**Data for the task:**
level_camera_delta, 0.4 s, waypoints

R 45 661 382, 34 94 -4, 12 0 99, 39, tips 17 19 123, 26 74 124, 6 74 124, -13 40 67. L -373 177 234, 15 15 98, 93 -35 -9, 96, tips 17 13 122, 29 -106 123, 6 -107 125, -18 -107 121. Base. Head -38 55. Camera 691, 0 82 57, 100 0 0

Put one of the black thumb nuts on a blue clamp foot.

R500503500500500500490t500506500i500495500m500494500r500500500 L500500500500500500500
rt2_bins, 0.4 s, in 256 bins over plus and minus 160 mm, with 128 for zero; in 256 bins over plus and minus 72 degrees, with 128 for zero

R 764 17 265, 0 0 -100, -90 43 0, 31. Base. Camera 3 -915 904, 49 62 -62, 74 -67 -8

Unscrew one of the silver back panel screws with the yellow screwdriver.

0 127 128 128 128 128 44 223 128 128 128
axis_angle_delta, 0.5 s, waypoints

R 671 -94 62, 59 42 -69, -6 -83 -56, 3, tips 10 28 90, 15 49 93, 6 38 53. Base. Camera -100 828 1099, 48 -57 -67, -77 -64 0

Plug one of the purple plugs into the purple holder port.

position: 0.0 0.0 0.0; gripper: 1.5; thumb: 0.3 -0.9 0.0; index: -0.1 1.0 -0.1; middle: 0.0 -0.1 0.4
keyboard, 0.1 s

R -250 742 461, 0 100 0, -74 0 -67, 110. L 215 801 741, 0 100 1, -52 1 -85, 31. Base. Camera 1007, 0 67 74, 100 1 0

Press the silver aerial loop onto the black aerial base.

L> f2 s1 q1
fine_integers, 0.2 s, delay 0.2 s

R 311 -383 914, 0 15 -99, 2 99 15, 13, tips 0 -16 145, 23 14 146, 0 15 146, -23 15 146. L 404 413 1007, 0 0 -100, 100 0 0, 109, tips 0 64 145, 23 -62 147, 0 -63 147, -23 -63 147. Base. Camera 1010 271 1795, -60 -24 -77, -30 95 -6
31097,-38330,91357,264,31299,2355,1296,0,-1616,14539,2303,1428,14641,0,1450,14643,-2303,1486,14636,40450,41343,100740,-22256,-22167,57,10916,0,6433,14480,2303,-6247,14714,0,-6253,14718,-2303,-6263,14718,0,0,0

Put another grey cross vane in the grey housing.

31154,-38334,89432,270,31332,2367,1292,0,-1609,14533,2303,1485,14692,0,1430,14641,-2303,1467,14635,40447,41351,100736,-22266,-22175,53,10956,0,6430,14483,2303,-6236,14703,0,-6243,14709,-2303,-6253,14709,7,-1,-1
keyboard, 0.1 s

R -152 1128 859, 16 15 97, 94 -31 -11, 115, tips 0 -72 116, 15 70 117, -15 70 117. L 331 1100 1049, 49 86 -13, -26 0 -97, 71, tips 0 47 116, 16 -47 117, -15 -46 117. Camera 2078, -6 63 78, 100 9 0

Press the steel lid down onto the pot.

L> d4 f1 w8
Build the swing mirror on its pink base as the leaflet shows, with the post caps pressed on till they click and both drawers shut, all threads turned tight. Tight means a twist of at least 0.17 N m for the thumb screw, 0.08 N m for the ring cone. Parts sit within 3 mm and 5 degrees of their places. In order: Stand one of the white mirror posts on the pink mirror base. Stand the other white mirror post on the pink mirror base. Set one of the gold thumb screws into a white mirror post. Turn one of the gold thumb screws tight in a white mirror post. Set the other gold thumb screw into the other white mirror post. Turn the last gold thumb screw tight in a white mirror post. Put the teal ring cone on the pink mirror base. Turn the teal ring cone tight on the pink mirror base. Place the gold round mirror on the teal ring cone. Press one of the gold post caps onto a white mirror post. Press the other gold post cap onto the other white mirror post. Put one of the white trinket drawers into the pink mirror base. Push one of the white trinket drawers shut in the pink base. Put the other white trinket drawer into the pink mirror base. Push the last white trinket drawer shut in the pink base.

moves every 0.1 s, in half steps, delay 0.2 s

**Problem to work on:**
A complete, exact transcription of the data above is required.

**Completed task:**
level_camera_delta, 0.4 s, waypoints

R 45 661 382, 34 94 -4, 12 0 99, 39, tips 17 19 123, 26 74 124, 6 74 124, -13 40 67. L -373 177 234, 15 15 98, 93 -35 -9, 96, tips 17 13 122, 29 -106 123, 6 -107 125, -18 -107 121. Base. Head -38 55. Camera 691, 0 82 57, 100 0 0

Put one of the black thumb nuts on a blue clamp foot.

R500503500500500500490t500506500i500495500m500494500r500500500 L500500500500500500500
rt2_bins, 0.4 s, in 256 bins over plus and minus 160 mm, with 128 for zero; in 256 bins over plus and minus 72 degrees, with 128 for zero

R 764 17 265, 0 0 -100, -90 43 0, 31. Base. Camera 3 -915 904, 49 62 -62, 74 -67 -8

Unscrew one of the silver back panel screws with the yellow screwdriver.

0 127 128 128 128 128 44 223 128 128 128
axis_angle_delta, 0.5 s, waypoints

R 671 -94 62, 59 42 -69, -6 -83 -56, 3, tips 10 28 90, 15 49 93, 6 38 53. Base. Camera -100 828 1099, 48 -57 -67, -77 -64 0

Plug one of the purple plugs into the purple holder port.

position: 0.0 0.0 0.0; gripper: 1.5; thumb: 0.3 -0.9 0.0; index: -0.1 1.0 -0.1; middle: 0.0 -0.1 0.4
keyboard, 0.1 s

R -250 742 461, 0 100 0, -74 0 -67, 110. L 215 801 741, 0 100 1, -52 1 -85, 31. Base. Camera 1007, 0 67 74, 100 1 0

Press the silver aerial loop onto the black aerial base.

L> f2 s1 q1
fine_integers, 0.2 s, delay 0.2 s

R 311 -383 914, 0 15 -99, 2 99 15, 13, tips 0 -16 145, 23 14 146, 0 15 146, -23 15 146. L 404 413 1007, 0 0 -100, 100 0 0, 109, tips 0 64 145, 23 -62 147, 0 -63 147, -23 -63 147. Base. Camera 1010 271 1795, -60 -24 -77, -30 95 -6
31097,-38330,91357,264,31299,2355,1296,0,-1616,14539,2303,1428,14641,0,1450,14643,-2303,1486,14636,40450,41343,100740,-22256,-22167,57,10916,0,6433,14480,2303,-6247,14714,0,-6253,14718,-2303,-6263,14718,0,0,0

Put another grey cross vane in the grey housing.

31154,-38334,89432,270,31332,2367,1292,0,-1609,14533,2303,1485,14692,0,1430,14641,-2303,1467,14635,40447,41351,100736,-22266,-22175,53,10956,0,6430,14483,2303,-6236,14703,0,-6243,14709,-2303,-6253,14709,7,-1,-1
keyboard, 0.1 s

R -152 1128 859, 16 15 97, 94 -31 -11, 115, tips 0 -72 116, 15 70 117, -15 70 117. L 331 1100 1049, 49 86 -13, -26 0 -97, 71, tips 0 47 116, 16 -47 117, -15 -46 117. Camera 2078, -6 63 78, 100 9 0

Press the steel lid down onto the pot.

L> d4 f1 w8
Build the swing mirror on its pink base as the leaflet shows, with the post caps pressed on till they click and both drawers shut, all threads turned tight. Tight means a twist of at least 0.17 N m for the thumb screw, 0.08 N m for the ring cone. Parts sit within 3 mm and 5 degrees of their places. In order: Stand one of the white mirror posts on the pink mirror base. Stand the other white mirror post on the pink mirror base. Set one of the gold thumb screws into a white mirror post. Turn one of the gold thumb screws tight in a white mirror post. Set the other gold thumb screw into the other white mirror post. Turn the last gold thumb screw tight in a white mirror post. Put the teal ring cone on the pink mirror base. Turn the teal ring cone tight on the pink mirror base. Place the gold round mirror on the teal ring cone. Press one of the gold post caps onto a white mirror post. Press the other gold post cap onto the other white mirror post. Put one of the white trinket drawers into the pink mirror base. Push one of the white trinket drawers shut in the pink base. Put the other white trinket drawer into the pink mirror base. Push the last white trinket drawer shut in the pink base.

moves every 0.1 s, in half steps, delay 0.2 s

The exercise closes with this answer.